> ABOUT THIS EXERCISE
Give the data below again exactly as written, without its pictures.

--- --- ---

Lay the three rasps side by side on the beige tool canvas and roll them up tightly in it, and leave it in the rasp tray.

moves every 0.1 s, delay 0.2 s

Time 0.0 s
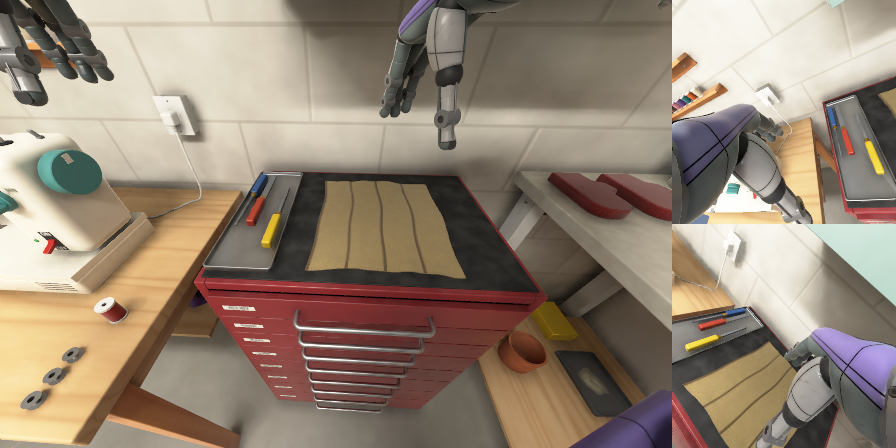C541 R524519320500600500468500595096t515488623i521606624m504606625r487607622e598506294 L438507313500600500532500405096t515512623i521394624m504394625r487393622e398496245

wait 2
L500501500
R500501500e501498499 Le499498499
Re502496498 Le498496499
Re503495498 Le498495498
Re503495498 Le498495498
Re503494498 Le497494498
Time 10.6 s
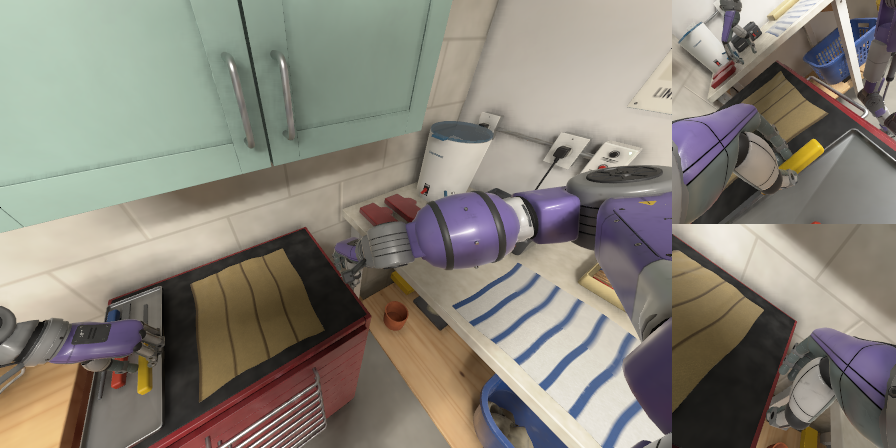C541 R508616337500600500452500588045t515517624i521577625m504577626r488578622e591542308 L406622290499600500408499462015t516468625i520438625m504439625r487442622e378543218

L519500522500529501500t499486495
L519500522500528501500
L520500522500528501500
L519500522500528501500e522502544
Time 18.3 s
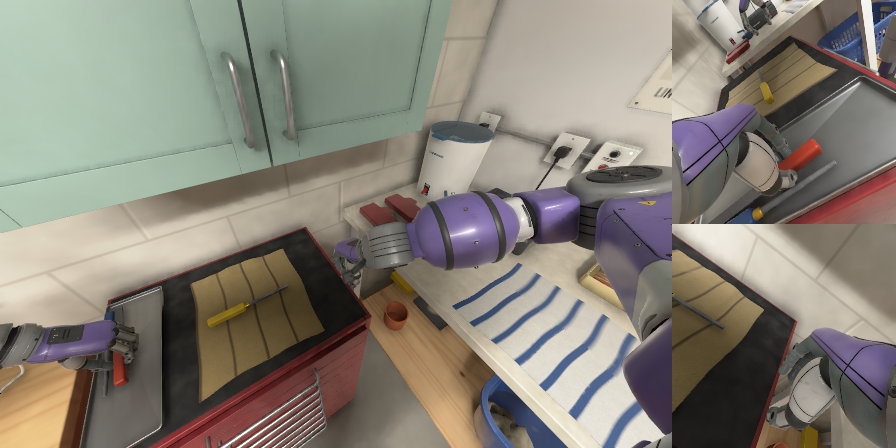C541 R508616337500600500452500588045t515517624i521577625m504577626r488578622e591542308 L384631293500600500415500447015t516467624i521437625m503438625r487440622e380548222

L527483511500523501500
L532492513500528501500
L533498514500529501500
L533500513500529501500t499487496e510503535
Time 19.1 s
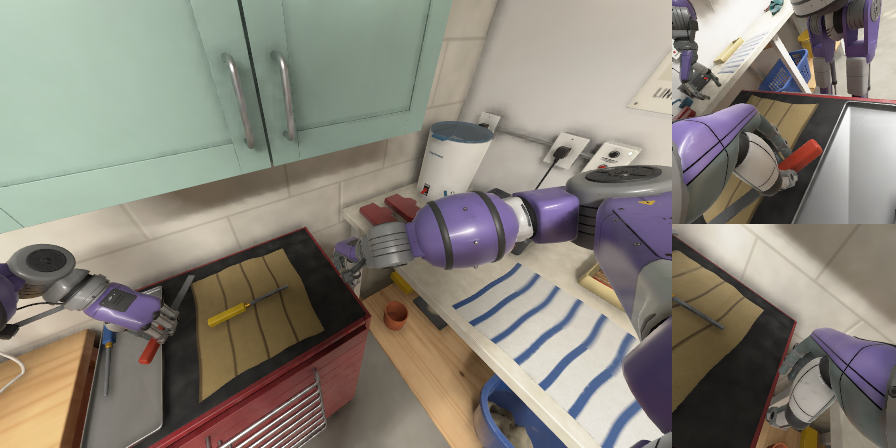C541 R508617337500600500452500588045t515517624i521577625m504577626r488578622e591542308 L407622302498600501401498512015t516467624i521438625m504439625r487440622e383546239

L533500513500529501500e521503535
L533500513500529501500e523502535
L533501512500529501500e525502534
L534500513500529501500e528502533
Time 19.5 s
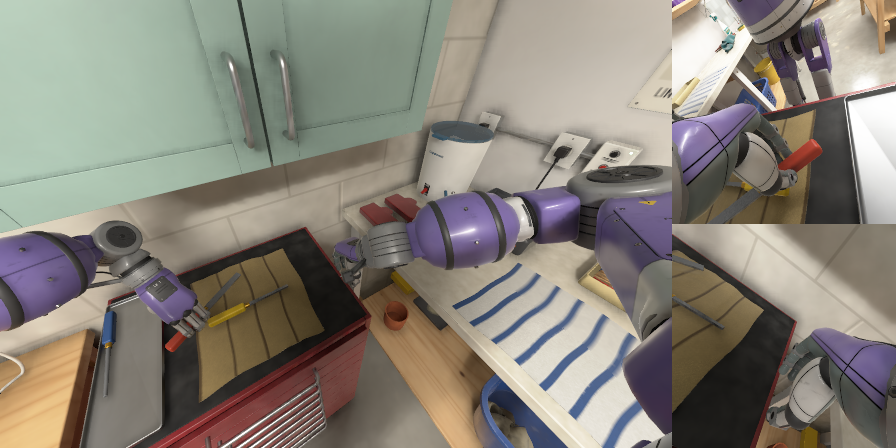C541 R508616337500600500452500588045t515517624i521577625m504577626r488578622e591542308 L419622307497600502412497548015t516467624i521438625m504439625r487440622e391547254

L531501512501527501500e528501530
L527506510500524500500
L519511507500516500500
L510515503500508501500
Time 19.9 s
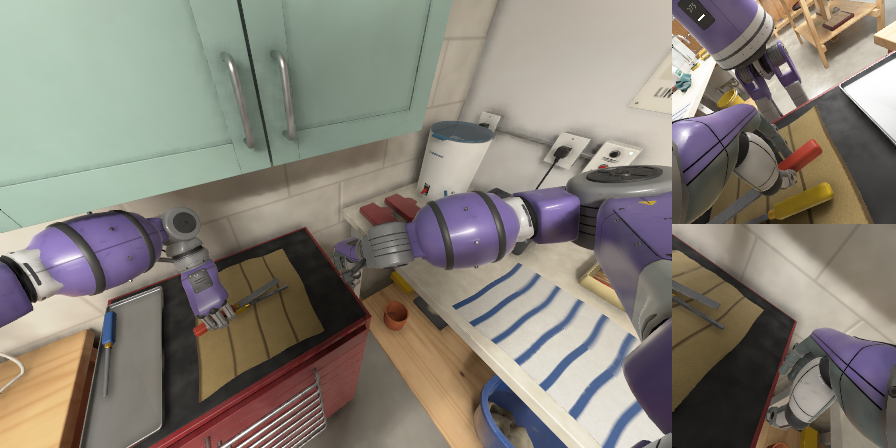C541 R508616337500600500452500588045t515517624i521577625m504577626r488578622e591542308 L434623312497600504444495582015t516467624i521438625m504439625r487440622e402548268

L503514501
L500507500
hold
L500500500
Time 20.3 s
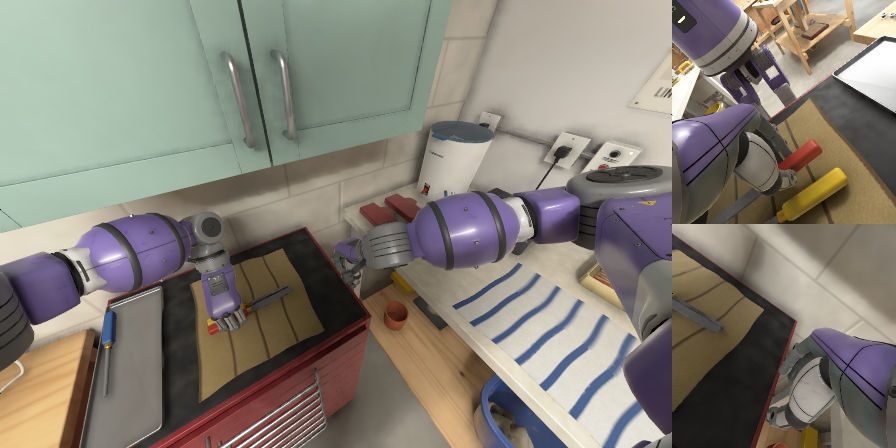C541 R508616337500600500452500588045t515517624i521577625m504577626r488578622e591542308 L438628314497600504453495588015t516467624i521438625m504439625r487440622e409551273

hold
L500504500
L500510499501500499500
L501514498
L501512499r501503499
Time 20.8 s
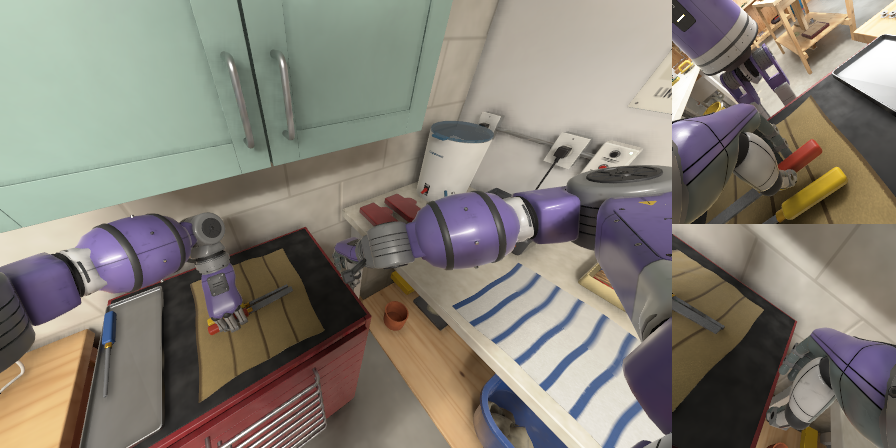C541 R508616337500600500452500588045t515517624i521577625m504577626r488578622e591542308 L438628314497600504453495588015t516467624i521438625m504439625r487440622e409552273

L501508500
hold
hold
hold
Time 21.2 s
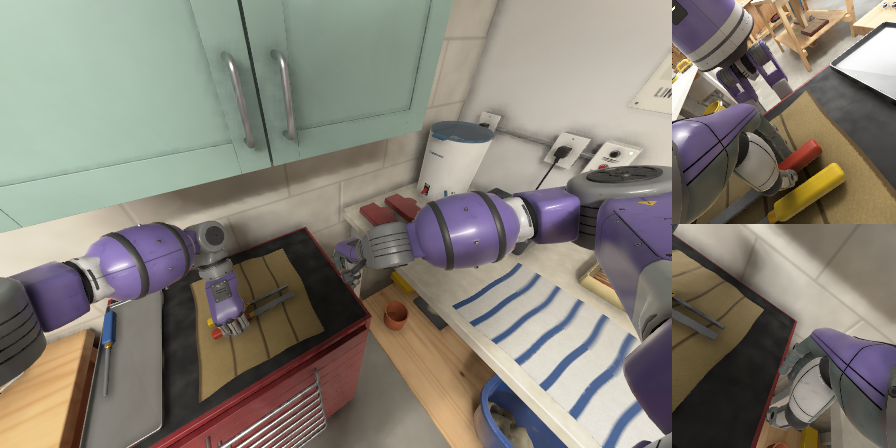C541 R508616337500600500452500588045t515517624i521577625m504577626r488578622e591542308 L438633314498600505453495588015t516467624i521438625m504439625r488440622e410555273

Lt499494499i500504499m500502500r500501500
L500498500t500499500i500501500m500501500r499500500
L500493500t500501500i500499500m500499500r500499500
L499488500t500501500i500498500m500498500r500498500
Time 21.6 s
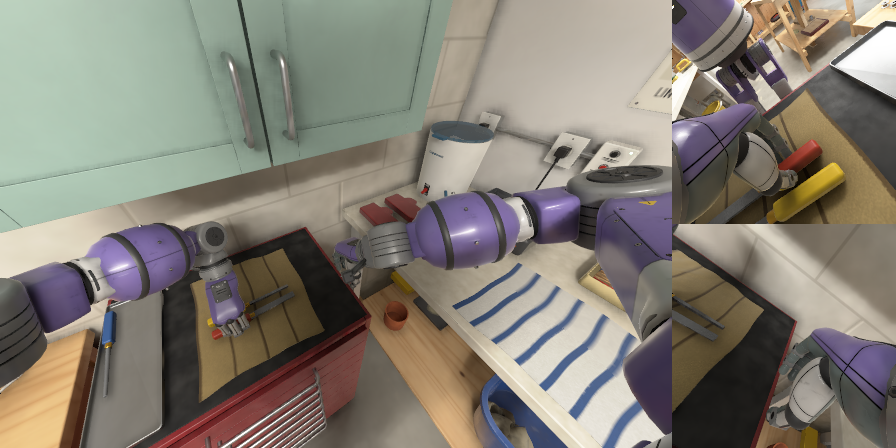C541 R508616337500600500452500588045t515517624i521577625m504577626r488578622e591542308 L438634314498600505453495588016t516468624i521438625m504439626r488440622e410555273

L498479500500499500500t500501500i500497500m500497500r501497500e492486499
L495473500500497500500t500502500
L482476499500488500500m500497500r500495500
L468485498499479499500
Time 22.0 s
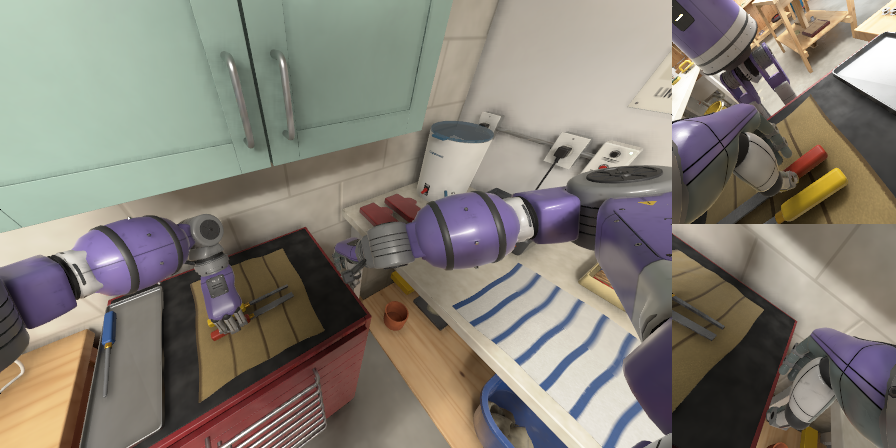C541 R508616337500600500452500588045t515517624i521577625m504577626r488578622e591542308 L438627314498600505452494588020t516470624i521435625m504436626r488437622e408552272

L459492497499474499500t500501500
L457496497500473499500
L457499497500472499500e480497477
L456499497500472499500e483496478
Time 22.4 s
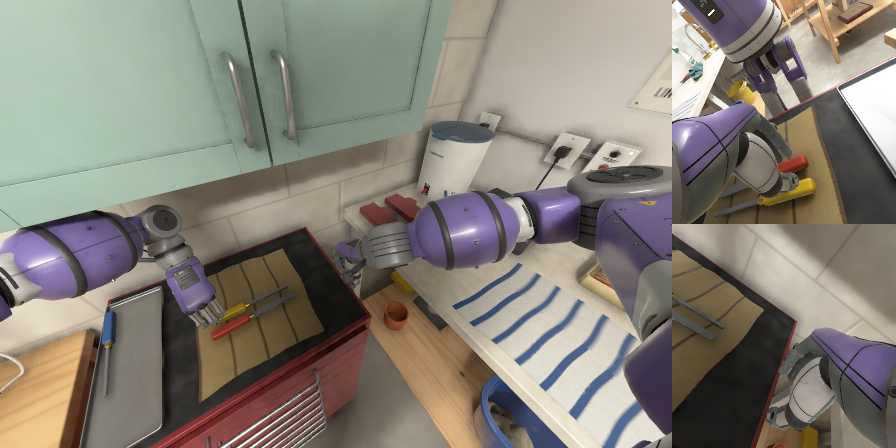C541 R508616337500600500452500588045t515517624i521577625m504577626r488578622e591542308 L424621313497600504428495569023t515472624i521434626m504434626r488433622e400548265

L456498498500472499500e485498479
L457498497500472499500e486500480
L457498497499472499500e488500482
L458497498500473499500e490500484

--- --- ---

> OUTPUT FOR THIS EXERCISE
Lay the three rasps side by side on the beige tool canvas and roll them up tightly in it, and leave it in the rasp tray.

moves every 0.1 s, delay 0.2 s

Time 0.0 s
C541 R524519320500600500468500595096t515488623i521606624m504606625r487607622e598506294 L438507313500600500532500405096t515512623i521394624m504394625r487393622e398496245

wait 2
L500501500
R500501500e501498499 Le499498499
Re502496498 Le498496499
Re503495498 Le498495498
Re503495498 Le498495498
Re503494498 Le497494498
Time 10.6 s
C541 R508616337500600500452500588045t515517624i521577625m504577626r488578622e591542308 L406622290499600500408499462015t516468625i520438625m504439625r487442622e378543218

L519500522500529501500t499486495
L519500522500528501500
L520500522500528501500
L519500522500528501500e522502544
Time 18.3 s
C541 R508616337500600500452500588045t515517624i521577625m504577626r488578622e591542308 L384631293500600500415500447015t516467624i521437625m503438625r487440622e380548222

L527483511500523501500
L532492513500528501500
L533498514500529501500
L533500513500529501500t499487496e510503535
Time 19.1 s
C541 R508617337500600500452500588045t515517624i521577625m504577626r488578622e591542308 L407622302498600501401498512015t516467624i521438625m504439625r487440622e383546239

L533500513500529501500e521503535
L533500513500529501500e523502535
L533501512500529501500e525502534
L534500513500529501500e528502533
Time 19.5 s
C541 R508616337500600500452500588045t515517624i521577625m504577626r488578622e591542308 L419622307497600502412497548015t516467624i521438625m504439625r487440622e391547254

L531501512501527501500e528501530
L527506510500524500500
L519511507500516500500
L510515503500508501500
Time 19.9 s
C541 R508616337500600500452500588045t515517624i521577625m504577626r488578622e591542308 L434623312497600504444495582015t516467624i521438625m504439625r487440622e402548268

L503514501
L500507500
hold
L500500500
Time 20.3 s
C541 R508616337500600500452500588045t515517624i521577625m504577626r488578622e591542308 L438628314497600504453495588015t516467624i521438625m504439625r487440622e409551273

hold
L500504500
L500510499501500499500
L501514498
L501512499r501503499
Time 20.8 s
C541 R508616337500600500452500588045t515517624i521577625m504577626r488578622e591542308 L438628314497600504453495588015t516467624i521438625m504439625r487440622e409552273

L501508500
hold
hold
hold
Time 21.2 s
C541 R508616337500600500452500588045t515517624i521577625m504577626r488578622e591542308 L438633314498600505453495588015t516467624i521438625m504439625r488440622e410555273

Lt499494499i500504499m500502500r500501500
L500498500t500499500i500501500m500501500r499500500
L500493500t500501500i500499500m500499500r500499500
L499488500t500501500i500498500m500498500r500498500
Time 21.6 s
C541 R508616337500600500452500588045t515517624i521577625m504577626r488578622e591542308 L438634314498600505453495588016t516468624i521438625m504439626r488440622e410555273

L498479500500499500500t500501500i500497500m500497500r501497500e492486499
L495473500500497500500t500502500
L482476499500488500500m500497500r500495500
L468485498499479499500
Time 22.0 s
C541 R508616337500600500452500588045t515517624i521577625m504577626r488578622e591542308 L438627314498600505452494588020t516470624i521435625m504436626r488437622e408552272

L459492497499474499500t500501500
L457496497500473499500
L457499497500472499500e480497477
L456499497500472499500e483496478
Time 22.4 s
C541 R508616337500600500452500588045t515517624i521577625m504577626r488578622e591542308 L424621313497600504428495569023t515472624i521434626m504434626r488433622e400548265

L456498498500472499500e485498479
L457498497500472499500e486500480
L457498497499472499500e488500482
L458497498500473499500e490500484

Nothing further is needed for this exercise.